Capture–recapture estimation by means of empirical Bayesian smoothing with an application to the geographical distribution of hidden scrapie in Great Britain


Dankmar Böhning, Department of Mathematics and Statistics, School of Mathematical and Physical Sciences, University of Reading, Whiteknights, Reading, RG6 6BX, UK. E-mail:


Summary.  The paper discusses population size estimation on the basis of a frequency distribution of zero-truncated counts and is motivated by a study on the geographical distribution of hidden scrapie in Great Britain. Aggregation of scrapie cases is considered at the county level and results in sparse zero-truncated count distributions which make the application of conventional capture–recapture procedures for estimating the hidden part of the scrapie-affected population difficult.

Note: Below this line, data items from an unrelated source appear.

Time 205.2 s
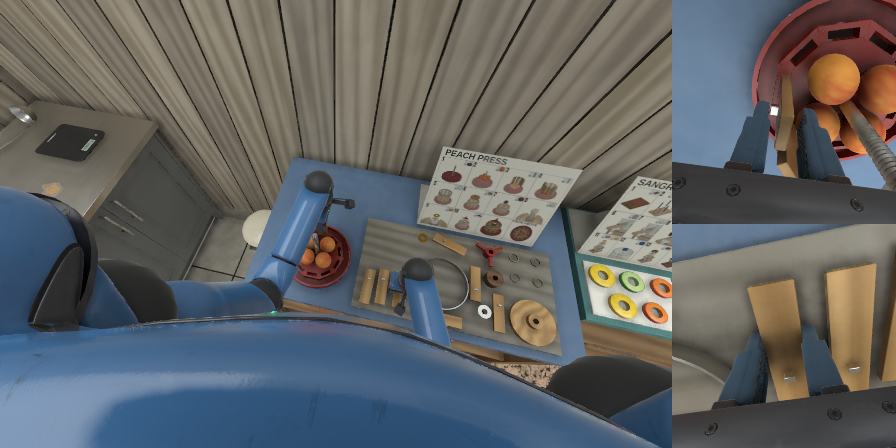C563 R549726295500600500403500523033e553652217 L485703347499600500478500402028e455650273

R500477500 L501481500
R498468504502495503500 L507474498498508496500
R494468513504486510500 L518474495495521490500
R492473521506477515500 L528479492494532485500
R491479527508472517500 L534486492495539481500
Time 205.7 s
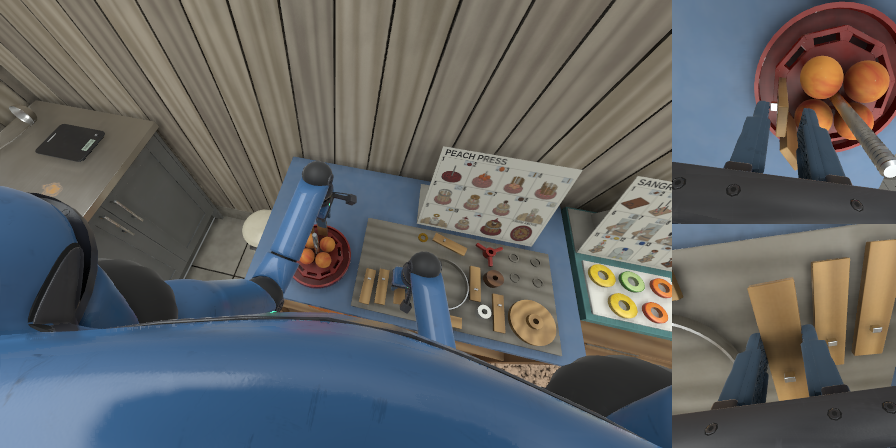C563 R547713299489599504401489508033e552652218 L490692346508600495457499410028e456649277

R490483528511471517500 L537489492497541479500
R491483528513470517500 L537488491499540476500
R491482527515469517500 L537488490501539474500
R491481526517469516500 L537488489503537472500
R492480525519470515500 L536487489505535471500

We suggest a smoothed generalization of Zelterman's estimator of population size which overcomes the overestimation bias of the conventional Zelterman estimator and instead produces a lower bound, which is typically larger than Chao's lower bound estimator. The estimator uses an empirical Bayes approach with various choices for the prior distribution including a parametric choice of the gamma distribution as well as various non-parametric distributions. A simulation study investigates the performance of the new estimators, and also in comparison with conventional estimators. The empirical Bayes estimator with a non-parametric mixture model as prior performs well and the boundary problem of the conventional non-parametric discrete mixture model estimator leading to spurious population size is avoided. In the application to hidden scrapie in Great Britain the new estimators lead to maps of scrapie of observed–hidden ratios as well as completeness of the current surveillance system.